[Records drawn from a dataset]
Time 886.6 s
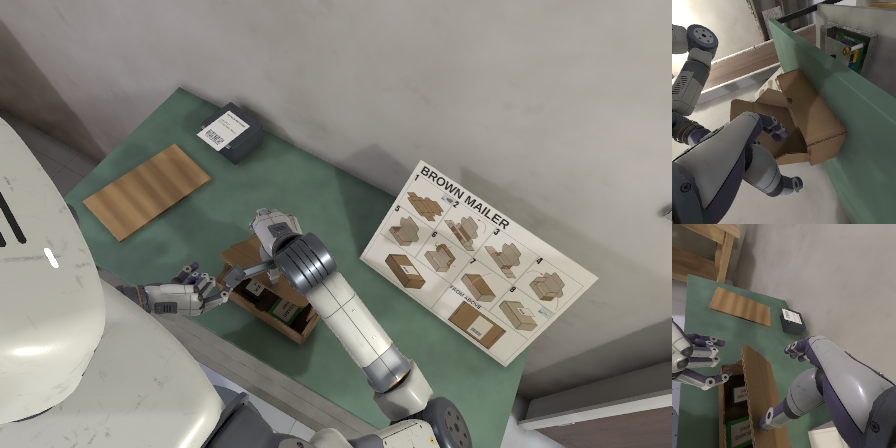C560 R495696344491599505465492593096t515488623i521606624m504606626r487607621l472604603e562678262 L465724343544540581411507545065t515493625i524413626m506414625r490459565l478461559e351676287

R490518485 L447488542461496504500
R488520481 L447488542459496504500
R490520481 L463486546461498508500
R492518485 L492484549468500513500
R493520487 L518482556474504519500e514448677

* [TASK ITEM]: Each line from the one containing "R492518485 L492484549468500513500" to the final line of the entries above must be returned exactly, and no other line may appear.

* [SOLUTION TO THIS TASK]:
R492518485 L492484549468500513500
R493520487 L518482556474504519500e514448677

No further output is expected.